Back to the patient presented; Mycobacterium fortuitum is in the nontuberculous Mycobacteria category of rapid growers. They can often be recovered in as little as three to seven days and are frequently associated with wound and underlying bone infections, according to the 2006 Red Book. It appears to be fairly ubiquitous in the southeastern United States, all the way over to Texas, so that is where most cases are diagnosed and reported to the CDC. This particular strain was sensitive to clarithromycin, as well as all other drugs tested, although it was only intermediate to tetracycline. Therefore, he was treated with clarithromycin for two months, along with the surgical debridement, with a good outcome. Follow up 10 months later revealed no evidence of residual infection. This was a relatively minor infection with this organism. For the more severe infections, patients may require a combination of at least two drugs given IV in the initial stage of therapy, especially while awaiting sensitivities.

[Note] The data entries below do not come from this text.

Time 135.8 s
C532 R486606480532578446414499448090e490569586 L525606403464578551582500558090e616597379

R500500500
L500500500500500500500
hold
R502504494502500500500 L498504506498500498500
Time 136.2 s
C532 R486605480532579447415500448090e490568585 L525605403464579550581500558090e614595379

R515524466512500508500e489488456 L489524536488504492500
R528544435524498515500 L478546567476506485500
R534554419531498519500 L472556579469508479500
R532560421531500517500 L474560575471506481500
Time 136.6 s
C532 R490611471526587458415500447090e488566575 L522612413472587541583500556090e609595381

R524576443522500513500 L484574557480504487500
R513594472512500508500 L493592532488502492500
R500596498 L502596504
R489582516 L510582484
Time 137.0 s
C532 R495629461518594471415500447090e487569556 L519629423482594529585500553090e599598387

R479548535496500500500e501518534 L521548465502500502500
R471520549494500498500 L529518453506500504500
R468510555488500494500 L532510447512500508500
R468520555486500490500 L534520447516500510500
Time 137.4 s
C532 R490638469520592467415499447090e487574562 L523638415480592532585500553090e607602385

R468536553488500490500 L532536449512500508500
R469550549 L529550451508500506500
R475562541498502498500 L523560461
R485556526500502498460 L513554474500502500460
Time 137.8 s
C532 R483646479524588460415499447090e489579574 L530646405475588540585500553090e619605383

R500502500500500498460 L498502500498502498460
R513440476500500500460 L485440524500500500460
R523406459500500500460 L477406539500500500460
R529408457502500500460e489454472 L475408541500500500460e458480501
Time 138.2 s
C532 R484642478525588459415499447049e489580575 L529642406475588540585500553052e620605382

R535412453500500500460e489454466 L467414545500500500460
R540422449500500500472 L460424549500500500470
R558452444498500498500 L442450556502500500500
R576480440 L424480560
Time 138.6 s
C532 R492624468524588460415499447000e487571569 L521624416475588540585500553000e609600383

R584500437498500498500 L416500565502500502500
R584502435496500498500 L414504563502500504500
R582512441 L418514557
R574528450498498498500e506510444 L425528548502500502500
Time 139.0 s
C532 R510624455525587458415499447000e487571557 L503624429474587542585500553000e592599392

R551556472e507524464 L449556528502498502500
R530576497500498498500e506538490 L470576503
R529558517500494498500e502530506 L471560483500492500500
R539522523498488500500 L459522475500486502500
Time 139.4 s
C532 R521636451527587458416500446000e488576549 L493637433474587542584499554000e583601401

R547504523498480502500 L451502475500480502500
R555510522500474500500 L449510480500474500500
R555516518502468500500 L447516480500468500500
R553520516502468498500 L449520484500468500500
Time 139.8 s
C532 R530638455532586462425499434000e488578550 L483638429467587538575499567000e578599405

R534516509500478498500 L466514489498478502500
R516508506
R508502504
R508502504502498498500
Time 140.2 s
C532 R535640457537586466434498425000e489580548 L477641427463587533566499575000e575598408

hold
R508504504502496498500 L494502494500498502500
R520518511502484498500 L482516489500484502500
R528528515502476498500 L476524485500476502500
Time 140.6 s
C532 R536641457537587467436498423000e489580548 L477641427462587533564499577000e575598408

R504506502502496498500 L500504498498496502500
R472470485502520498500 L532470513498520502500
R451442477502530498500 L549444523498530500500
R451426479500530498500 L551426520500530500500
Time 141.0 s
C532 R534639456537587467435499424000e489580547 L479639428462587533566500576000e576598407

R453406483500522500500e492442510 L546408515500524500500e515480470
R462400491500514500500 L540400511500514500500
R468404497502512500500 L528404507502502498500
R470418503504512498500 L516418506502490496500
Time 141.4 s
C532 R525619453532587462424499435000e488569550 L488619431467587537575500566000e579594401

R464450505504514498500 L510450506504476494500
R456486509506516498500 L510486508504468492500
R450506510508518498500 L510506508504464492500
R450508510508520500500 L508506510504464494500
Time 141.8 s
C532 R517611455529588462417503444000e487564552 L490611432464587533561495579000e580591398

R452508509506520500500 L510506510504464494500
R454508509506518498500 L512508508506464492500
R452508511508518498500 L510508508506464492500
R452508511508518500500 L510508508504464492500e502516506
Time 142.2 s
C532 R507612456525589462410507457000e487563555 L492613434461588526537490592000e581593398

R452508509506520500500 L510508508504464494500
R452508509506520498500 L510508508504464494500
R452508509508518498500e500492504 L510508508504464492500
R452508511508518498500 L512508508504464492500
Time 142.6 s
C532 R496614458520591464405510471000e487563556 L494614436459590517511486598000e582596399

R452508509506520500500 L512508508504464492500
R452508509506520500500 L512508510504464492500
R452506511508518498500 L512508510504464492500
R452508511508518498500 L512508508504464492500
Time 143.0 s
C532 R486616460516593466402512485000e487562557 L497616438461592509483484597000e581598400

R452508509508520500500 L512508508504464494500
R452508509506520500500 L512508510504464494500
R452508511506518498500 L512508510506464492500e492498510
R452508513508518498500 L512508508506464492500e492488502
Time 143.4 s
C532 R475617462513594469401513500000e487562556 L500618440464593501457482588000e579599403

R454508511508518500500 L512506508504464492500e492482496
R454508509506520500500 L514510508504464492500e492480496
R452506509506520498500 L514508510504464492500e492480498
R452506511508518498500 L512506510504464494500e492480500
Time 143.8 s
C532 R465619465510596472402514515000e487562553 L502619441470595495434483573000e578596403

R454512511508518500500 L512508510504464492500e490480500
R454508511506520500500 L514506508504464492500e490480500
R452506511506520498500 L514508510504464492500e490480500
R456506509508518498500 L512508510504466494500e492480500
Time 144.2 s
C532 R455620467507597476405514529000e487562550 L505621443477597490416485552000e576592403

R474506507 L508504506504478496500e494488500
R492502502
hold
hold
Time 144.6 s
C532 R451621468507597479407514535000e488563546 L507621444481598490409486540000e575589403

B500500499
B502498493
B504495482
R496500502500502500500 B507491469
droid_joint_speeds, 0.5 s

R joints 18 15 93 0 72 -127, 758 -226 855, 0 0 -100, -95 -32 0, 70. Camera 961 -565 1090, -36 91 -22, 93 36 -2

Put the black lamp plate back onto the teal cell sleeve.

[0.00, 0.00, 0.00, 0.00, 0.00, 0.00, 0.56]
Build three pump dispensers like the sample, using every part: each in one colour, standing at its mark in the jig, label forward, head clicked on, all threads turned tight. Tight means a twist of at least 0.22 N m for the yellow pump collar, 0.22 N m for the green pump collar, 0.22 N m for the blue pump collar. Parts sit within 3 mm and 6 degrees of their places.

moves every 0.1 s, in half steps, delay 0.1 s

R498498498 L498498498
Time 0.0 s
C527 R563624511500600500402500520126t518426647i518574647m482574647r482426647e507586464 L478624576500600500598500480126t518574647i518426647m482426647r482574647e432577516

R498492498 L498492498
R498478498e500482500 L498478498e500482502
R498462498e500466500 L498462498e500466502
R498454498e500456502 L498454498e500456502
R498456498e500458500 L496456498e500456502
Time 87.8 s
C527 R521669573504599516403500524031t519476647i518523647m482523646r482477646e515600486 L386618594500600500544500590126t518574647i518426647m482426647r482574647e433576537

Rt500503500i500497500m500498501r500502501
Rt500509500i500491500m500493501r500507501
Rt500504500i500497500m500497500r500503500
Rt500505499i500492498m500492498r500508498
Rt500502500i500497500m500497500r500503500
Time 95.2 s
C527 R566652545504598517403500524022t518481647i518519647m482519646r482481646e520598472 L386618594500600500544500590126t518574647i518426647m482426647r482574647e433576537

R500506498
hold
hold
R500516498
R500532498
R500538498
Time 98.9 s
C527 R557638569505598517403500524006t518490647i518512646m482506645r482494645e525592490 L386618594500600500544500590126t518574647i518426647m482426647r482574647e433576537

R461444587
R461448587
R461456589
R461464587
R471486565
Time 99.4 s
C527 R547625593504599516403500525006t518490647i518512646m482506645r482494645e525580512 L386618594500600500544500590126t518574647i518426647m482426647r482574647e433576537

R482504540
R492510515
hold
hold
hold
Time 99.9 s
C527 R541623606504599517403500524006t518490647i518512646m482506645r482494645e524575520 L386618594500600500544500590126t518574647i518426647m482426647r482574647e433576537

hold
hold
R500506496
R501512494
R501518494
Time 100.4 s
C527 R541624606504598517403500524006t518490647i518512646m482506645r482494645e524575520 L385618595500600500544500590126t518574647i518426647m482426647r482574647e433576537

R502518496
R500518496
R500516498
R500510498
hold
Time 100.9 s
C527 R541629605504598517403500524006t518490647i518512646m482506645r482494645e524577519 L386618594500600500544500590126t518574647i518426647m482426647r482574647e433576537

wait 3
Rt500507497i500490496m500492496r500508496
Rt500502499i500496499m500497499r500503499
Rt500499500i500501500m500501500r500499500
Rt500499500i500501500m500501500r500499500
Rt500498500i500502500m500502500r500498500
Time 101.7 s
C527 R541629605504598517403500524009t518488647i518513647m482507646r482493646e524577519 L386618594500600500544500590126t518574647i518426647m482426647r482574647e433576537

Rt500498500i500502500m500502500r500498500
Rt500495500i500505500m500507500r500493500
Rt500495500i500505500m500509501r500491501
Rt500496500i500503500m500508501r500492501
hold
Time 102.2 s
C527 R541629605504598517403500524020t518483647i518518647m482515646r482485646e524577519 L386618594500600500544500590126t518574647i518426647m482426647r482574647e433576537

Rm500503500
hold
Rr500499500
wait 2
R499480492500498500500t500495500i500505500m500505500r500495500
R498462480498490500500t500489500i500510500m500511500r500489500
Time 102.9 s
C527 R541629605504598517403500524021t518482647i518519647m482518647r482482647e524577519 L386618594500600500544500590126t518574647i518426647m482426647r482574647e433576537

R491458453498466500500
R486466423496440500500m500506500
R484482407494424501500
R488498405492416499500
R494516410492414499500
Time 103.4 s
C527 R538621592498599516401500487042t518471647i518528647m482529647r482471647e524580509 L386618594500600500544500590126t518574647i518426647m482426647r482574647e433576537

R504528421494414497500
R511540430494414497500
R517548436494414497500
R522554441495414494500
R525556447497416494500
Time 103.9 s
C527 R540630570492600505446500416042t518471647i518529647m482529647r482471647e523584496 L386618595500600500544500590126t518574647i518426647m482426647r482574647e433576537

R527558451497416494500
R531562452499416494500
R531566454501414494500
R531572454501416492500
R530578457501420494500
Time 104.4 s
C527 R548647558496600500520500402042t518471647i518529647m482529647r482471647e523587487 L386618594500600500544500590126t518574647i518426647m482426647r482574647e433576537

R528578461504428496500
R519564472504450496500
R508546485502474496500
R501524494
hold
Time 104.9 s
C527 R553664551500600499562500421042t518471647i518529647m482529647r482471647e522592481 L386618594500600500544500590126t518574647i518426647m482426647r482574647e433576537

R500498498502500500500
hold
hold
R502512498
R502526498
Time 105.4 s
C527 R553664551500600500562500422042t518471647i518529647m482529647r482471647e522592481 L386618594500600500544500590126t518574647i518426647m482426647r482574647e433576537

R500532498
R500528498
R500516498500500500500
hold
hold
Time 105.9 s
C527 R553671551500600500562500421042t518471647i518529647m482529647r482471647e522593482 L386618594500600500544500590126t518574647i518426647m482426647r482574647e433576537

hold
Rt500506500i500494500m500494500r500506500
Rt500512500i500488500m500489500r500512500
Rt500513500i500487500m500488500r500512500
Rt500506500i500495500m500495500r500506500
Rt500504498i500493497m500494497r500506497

To read more about tuberculous or nontuberculous Mycobacterium infections, I would go to the Red Book for a quick reference or to anything written by Jeffrey R. Starke, MD, such as his chapter in Feigin and Cherrys Textbook of Pediatric Infectious Diseases.
It may be my imagination, but I seem to be consulted on more uncultured or late-cultured infections nowadays than in decades past. It is my impression that physicians assume the cause of infections prematurely and have more confidence in our current antimicrobials than they should. We are also witnessing a reluctance in many surgeons to go after the cause in many infectious disease cases, such as abscesses of all types, infected bones and joints, ventriculo-peritoneal shunts, etc. I may be showing my age, but I can remember when us medical types had to bar the door to keep the surgeons from taking our patients to the operating room prematurely. Nowadays, it seems like we cant dynamite-em into action. So, I think this is a shared problem between our medical and surgical colleagues alike. I can proudly say, I have NEVER seen pus that I did not culture. If this patient had been cultured at the first visit when there was drainage seen, the diagnosis would have been made much earlier, and earlier is always better.
Please keep in touch and have a Happy Thanksgiving. And please give a little extra thought (and maybe a care package) to our military personnel at this time of the year.